In this book Cheikh Anta Diop, a Senegalese Egyptologist, makes the case that both mankind and civilization started with black people. It argues that Ancient Egypt was largely Black African in race and culture during the first 2,000 years of its civilization.
This book covers interesting facts about Moorish history and articles which bring the information current. This book contains a wide range of topics arranged neatly for easy use along with factual references and internet links for those who like to take their studies to the next level.
This autobiography of Booker T. Washington details his personal experiences working to rise from the position of a slave child during the Civil War, to the difficulties and obstacles he overcame to get an education to help black people learn useful, marketable skills and work to pull themselves, as a race, up by the bootstraps.
More than any other black leader, H. Rap Brown, chairman of the radical Black Power organization Student Nonviolent Coordinating Committee (SNCC), came to symbolize the ideology of black revolution.

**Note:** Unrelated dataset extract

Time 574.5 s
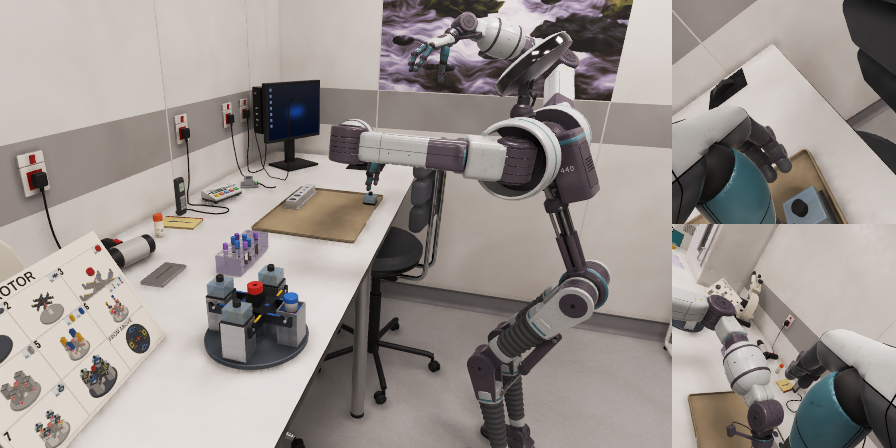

This autobiography—which was first published in 1969, went through seven printings and has long been unavailable—chronicles the making of a revolutionary. It is much more than a personal history, however; it is a call to arms, an urgent message to the black community to be the vanguard force in the struggle of oppressed people.
Afro-Latin America 1800-2000 (By George Reid Andrews)
In this, the first history of the African diaspora in Latin America from emancipation to the present, George Reid Andrews deftly synthesizes the history of people of African descent in every Latin American country from Mexico and the Caribbean to Argentina. He examines how African peoples and their descendants made their way from slavery to freedom and how they helped shape and responded to political, economic, and cultural changes in their societies.
This intensely personal and political autobiography belies the fearsome image of JoAnne Chesimard long projected by the media and the state. With wit and candor, Assata Shakur recounts the experiences that led her to a life of activism and portrays the strengths, weaknesses, and eventual demise of Black and White revolutionary groups at the hand of government officials.
Message to the Blackman (By Elijah Muhammad)
Elijah Muhammad, by far, was one of the most powerful black men in America. Known more for the students he produced, like Malcolm X, Louis Farrakhan and Muhammad Ali, this man exposed the black man as well as the world to a teaching, till now, was only used behind closed doors of high degree Masons and Shriners. An easy and smart read. The book approaches the question of what and who is God. It explores the origin of the original man, mankind, devil, heaven and hell.
Sister Citizen (By Melissa V. Harris-Perry)
In this groundbreaking book, Melissa V. Harris-Perry uses multiple methods of inquiry, including literary analysis, political theory, focus groups, surveys, and experimental research, to understand more deeply black women’s political and emotional responses to pervasive negative race and gender images. Not a traditional political science work concerned with office-seeking, voting, or ideology, Sister Citizen instead explores how African American women understand themselves as citizens and what they expect from political organizing.
Woman, Race, & Class (By Angela Davis)
A powerful study of the women’s movement in the U.S. from abolitionist days to the present that demonstrates how it has always been hampered by the racist and classist biases of its leaders.